Highlights & Insights

  • The "micro-expert" concept is fundamentally novel—decomposing MoE layers as linear combinations of basis vectors provides a new lens for understanding the internal workings of MoE models.
  • Cross-matrix joint compression preserves functional integrity—contrasting sharply with conventional per-matrix compression; the Camera-Q vs. Camera-Q† comparison provides clear empirical evidence.
  • Remarkable efficiency: analyzing a 57B model on a single A100 in under 5 minutes, more than 100× faster than existing methods, making it genuinely practical for deployment.
  • Theoretical guarantees: the gap between pruning error and optimal SVD is bounded (\(O(k)\)-delta).
  • Extensible to FFN pruning in dense models and complementary to single-matrix methods such as Wanda.

Limitations & Future Work

  • Advantages are less pronounced on older MoE models with fewer experts (Mixtral-8x7B, Phi3.5-MoE).
  • Energy ranking is static and does not account for the possibility that different input samples may require different micro-expert combinations.
  • Camera-P does not perform fine-tuning recovery after pruning, leaving room for improvement at high sparsity ratios.
  • Integration with parameter-efficient fine-tuning methods such as LoRA has not been explored.
  • The mixed-precision quantization component relies partially on GPTQ; combining it with more advanced quantization methods (e.g., SpinQuant) warrants future investigation.
  • vs. NAEE: NAEE performs whole-expert search via brute-force enumeration, which does not scale to models with many experts; Camera operates at the micro-expert level with finer granularity and over 100× speedup.
  • vs. D²-MoE: D²-MoE merges experts prior to low-rank decomposition, assuming inter-expert mergeability and introducing numerical instability; Camera directly identifies important micro-experts and retains them at full precision.
  • vs. MC quantization: MC assigns bit-widths at the expert level, which is too coarse; Camera-Q assigns precision at the micro-expert level for finer-grained control.

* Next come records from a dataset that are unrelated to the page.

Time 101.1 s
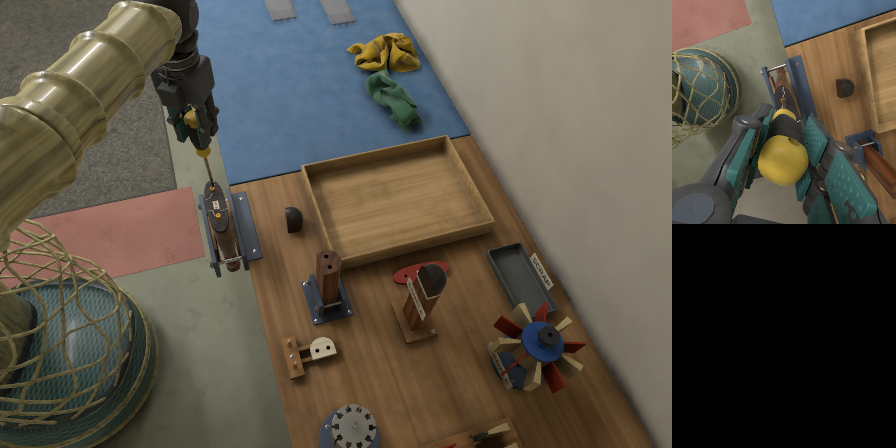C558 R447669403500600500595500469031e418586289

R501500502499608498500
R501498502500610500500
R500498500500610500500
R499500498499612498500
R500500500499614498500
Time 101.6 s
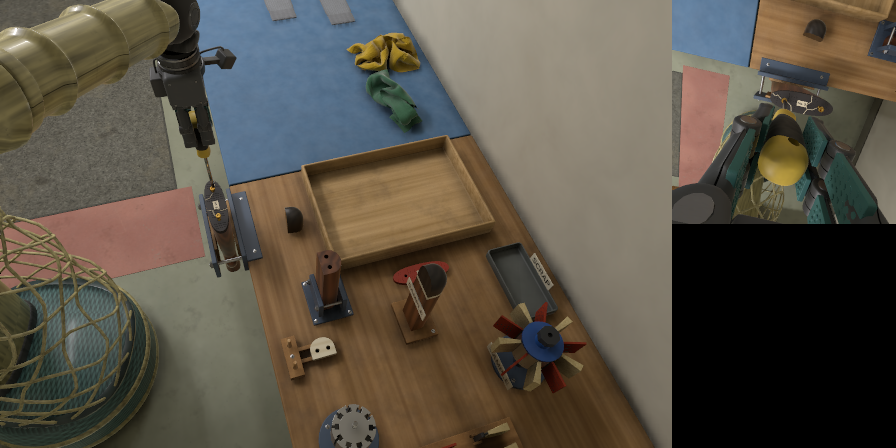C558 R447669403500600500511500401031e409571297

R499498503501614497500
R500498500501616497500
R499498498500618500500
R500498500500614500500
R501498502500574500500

Broader implications: - The micro-expert perspective can be extended to analyze visual expert redundancy in VLMs, complementing token compression approaches such as EM-KD. - The energy-ranking strategy can be applied to dynamic inference: dynamically selecting a high-energy micro-expert subset conditioned on the input.

Rating

  • Novelty: ⭐⭐⭐⭐⭐ The micro-expert concept is a genuinely original contribution that provides a new perspective for understanding MoE models.
  • Experimental Thoroughness: ⭐⭐⭐⭐⭐ Covers 3+ MoE models, 20–60% sparsity rates, 9 zero-shot tasks, quantization experiments, and extensive ablations.
  • Writing Quality: ⭐⭐⭐⭐⭐ Theoretical derivations are rigorous, motivation is clearly articulated, and experimental analysis is thorough.
  • Value: ⭐⭐⭐⭐⭐ Offers substantial practical value for MoE compression; the method is concise, efficient, and deployment-ready.